Find the surface area generated when
y = (x^3/12) + (1/x), from x=1 to x=2 is rotated around the x-axis.
I visualize an infinite number of "rings"
radius of ring = (x^3)/12 + 1/x
circumference = 2π((x^3)/12 + 1/x)
surface area = 2π∫( (x^3)/12 + 1/x) dx from 1 to 2
= 2π [ (x^4)/48 + lnx] from 1 to 2
= 2π (1/3 + ln 2 - 1/48 - ln1)
= 2π(5/16 + ln 2
= π(5/8 + 2ln 2)
To find the surface area generated by rotating the curve y = (x^3/12) + (1/x) around the x-axis, we can use the formula for surface area of revolution:
S = 2π∫[a,b] y √(1 + (dy/dx)^2) dx
where:
a = 1 (lower limit of x)
b = 2 (upper limit of x)
dy/dx = derivative of y with respect to x
First, let's find the derivative of y:
dy/dx = d/dx[(x^3/12) + (1/x)]
= (3x^2)/12 - (1/x^2)
= x^2/4 - 1/x^2
Now we can substitute these values into the formula:
S = 2π∫[1,2] [(x^3/12) + (1/x)] √(1 + (x^2/4 - 1/x^2)^2) dx
Let's simplify the expression inside the square root:
(1 + (x^2/4 - 1/x^2)^2)
= (1 + (x^4/16) - (2/x^2) + (1/x^4))
= (x^4 + 16x^2 - 32 + 16/x^2 + 1/x^4)/16
= (x^4 + 16x^2 + 16/x^2 + 1/x^4 - 32)/16
Now we can substitute this expression back into the surface area formula:
S = 2π∫[1,2] [(x^3/12) + (1/x)] √((x^4 + 16x^2 + 16/x^2 + 1/x^4 - 32)/16) dx
To calculate the integral, you can use numerical methods or a computer algebra system.
To find the surface area generated when the given curve is rotated around the x-axis, we can use the method of cylindrical shells.
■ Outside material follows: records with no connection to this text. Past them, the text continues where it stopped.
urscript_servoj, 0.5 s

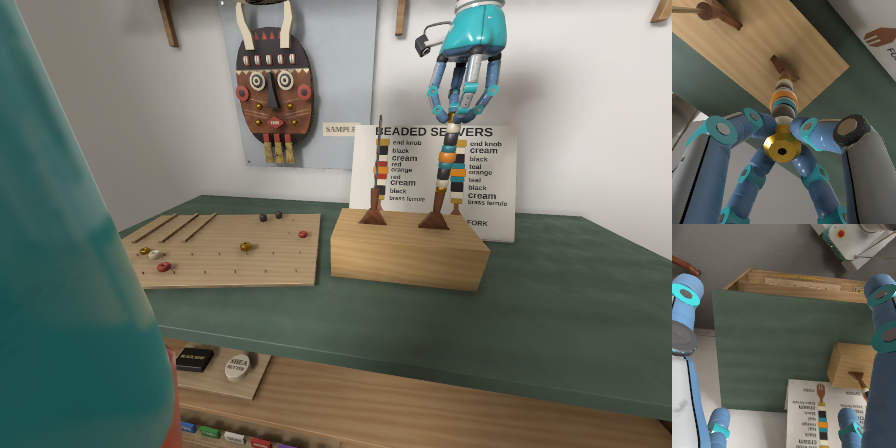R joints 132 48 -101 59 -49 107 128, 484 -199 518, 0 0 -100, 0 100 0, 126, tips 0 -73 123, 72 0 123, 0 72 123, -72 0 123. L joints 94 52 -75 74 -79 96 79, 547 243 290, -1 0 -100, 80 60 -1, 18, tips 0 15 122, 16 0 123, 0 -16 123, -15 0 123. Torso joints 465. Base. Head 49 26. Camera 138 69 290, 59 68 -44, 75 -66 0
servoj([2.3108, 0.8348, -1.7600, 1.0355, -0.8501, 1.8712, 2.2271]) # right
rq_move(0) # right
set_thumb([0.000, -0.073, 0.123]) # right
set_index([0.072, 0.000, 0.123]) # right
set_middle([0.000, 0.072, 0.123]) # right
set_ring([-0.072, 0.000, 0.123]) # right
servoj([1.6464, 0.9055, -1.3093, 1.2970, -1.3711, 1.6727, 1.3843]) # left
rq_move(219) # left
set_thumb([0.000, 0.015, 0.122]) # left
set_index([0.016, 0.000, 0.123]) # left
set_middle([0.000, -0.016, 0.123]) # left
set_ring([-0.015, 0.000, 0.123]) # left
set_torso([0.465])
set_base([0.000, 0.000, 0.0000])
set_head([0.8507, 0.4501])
The formula for the surface area of a single cylindrical shell is given by:
dA = 2πrh dx,
where r is the radius of the shell, h is its height, and dx is an infinitesimally small width in the x-direction.
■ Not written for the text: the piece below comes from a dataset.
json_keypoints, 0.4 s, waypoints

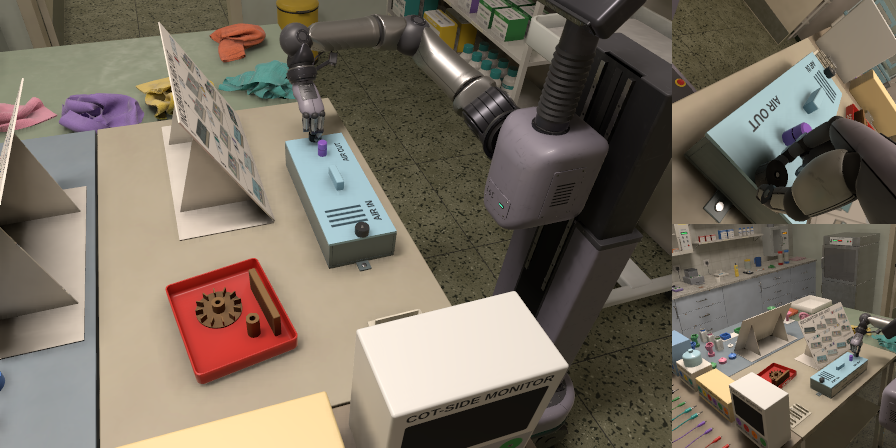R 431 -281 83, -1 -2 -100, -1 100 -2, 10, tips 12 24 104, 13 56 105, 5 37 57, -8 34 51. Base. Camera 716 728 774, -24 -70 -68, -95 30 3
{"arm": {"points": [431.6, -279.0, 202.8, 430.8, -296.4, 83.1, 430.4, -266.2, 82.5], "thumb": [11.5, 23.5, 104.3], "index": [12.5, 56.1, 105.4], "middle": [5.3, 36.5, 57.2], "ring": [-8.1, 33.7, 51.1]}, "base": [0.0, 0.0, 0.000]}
To apply this formula, we need to express the curve y = (x^3/12) + (1/x) in terms of x. First, let's find the equation of the curve when rotated around the x-axis.
To rotate the curve around the x-axis, we can create a function representing the radius of each shell. In this case, the radius, r, is equal to the y-value of the curve at each point. So we have:
r = (x^3/12) + (1/x).
Next, we determine the height, h, of each shell. Since we are rotating around the x-axis, the height of each shell is given by the differential dy. So, we have:
dh = dy = dx * ((dx/dy) / (dy/dx)) = dx * (1 / (d/dx((x^3/12) + (1/x)))).
Now, differentiate the equation y = (x^3/12) + (1/x) with respect to x to find dy/dx:
dy/dx = d/dx((x^3/12) + (1/x))
= (3x^2/12) - (1/x^2)
= (x^2/4) - (1/x^2).
Substituting this value into the expression for dh, we have:
dh = dx * (1 / ((x^2/4) - (1/x^2))).
Now, we have the radius (r) and the height (h) of each shell in terms of x. We can use these to calculate the surface area of each shell.
dA = 2πrh dx
= 2π * ((x^3/12) + (1/x)) * (1 / ((x^2/4) - (1/x^2))) * dx.
The total surface area (A) is obtained by integrating the above expression over the given range of x values (from x = 1 to x = 2):
A = ∫(1 to 2) 2π * ((x^3/12) + (1/x)) * (1 / ((x^2/4) - (1/x^2))) dx.
Evaluating this integral will give the surface area generated when y = (x^3/12) + (1/x) is rotated around the x-axis from x = 1 to x = 2.